Russ Meyer, whose 1960s fantasy films about the antics of giant-breasted, often assertive women were among the first "nudies" to have a story line but who later flirted with respectability when his style of filmmaking became influential in the mainstream movie industry, died on Saturday at his home in the Hollywood Hills. He was 82.
The cause was complications of pneumonia, said Janice Cowart, an employee of his company, RM Films International.
Meyer is often credited with inventing the "skin flick" as a commercial proposition, but he also drew praise for the artistic vision and raw energy he brought to two dozen films, four or which are in the permanent collection of the Museum of Modern Art.
He became one of the first movie makers in his licentious genre to move to mainline cinema without altering his style.

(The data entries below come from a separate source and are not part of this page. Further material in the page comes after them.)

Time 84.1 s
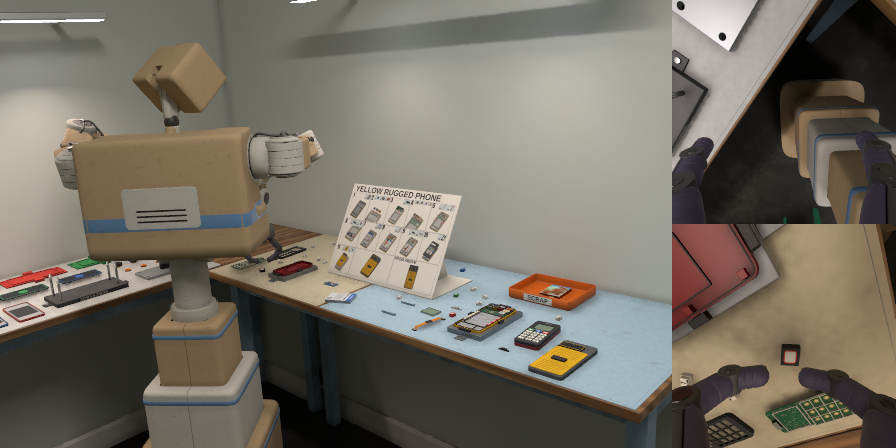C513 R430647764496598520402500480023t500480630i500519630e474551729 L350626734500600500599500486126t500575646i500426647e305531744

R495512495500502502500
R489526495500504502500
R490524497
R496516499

"Of all the sexploitation filmmakers, he is the one guy who crossed over," said his biographer, Jimmy McDonough, adding that because of his popularity he was recruited by 20th Century Fox to make Beyond the Valley of the Dolls, a 1970 picture about an all-woman rock group.
"The kingdom came to him, he didn't go to Hollywood," McDonough said in an interview on Wednesday. The biography, Big Bosoms and Square Jaws, is scheduled for publication next year.

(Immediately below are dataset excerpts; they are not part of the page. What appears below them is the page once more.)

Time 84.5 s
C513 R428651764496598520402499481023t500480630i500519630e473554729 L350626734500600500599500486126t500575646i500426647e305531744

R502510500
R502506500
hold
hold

Meyer was notorious for casting only women with huge breasts -- "cantilevered ladies," he called them -- in films with titles like Wild Gals of the Naked West and Vixen!, but he shied away from nudity below the waist. He denounced many later films as pornographic.

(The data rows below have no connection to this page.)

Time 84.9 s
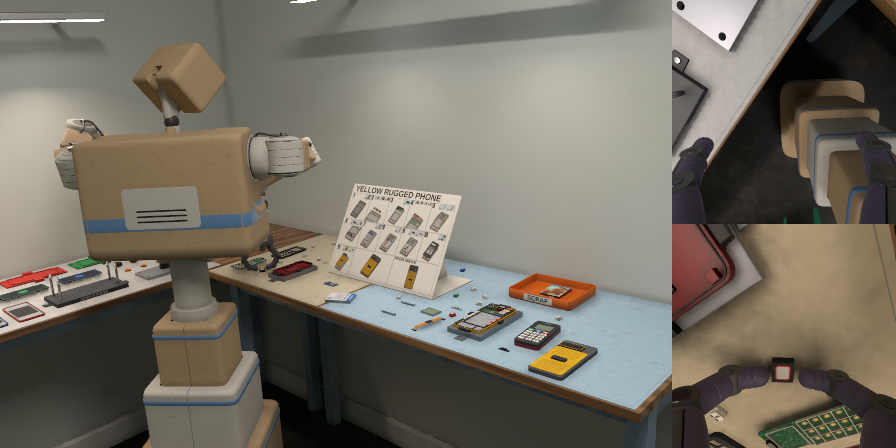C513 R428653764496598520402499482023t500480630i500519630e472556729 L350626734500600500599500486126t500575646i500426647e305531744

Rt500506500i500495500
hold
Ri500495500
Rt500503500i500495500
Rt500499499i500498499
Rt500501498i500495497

When his 1965 movie Faster, Pussycat! Kill! Kill! was re-released 30 years later, even some feminists claimed to find its tale of three homicidal go-go dancers invigorating and empowering. In The Village Voice, B. Ruby Rich, who had once considered the movie just another exploitation film, called it "a female fantasy."
John Waters, who himself crossed over from underground films to Hollywood respectability with Hairspray, has been widely quoted as saying Pussycat may have been the best movie ever made. His praise only began there. "It is possibly better than any film that will be made in the future," he said.
Meyer ultimately became a symbol of an America struggling to throw off the shackles of Puritanism, McDonough suggested, comparing him to Jerry Lee Lewis in music. His cult standing can be seen in rock groups like Mudhoney, who have named themselves after his movies.
Russell Albion Meyer was born in Oakland, Calif., on March 21, 1922. His father was a policeman who abandoned the family before he was born. His mother was a nurse who bought him his first camera when he was 14.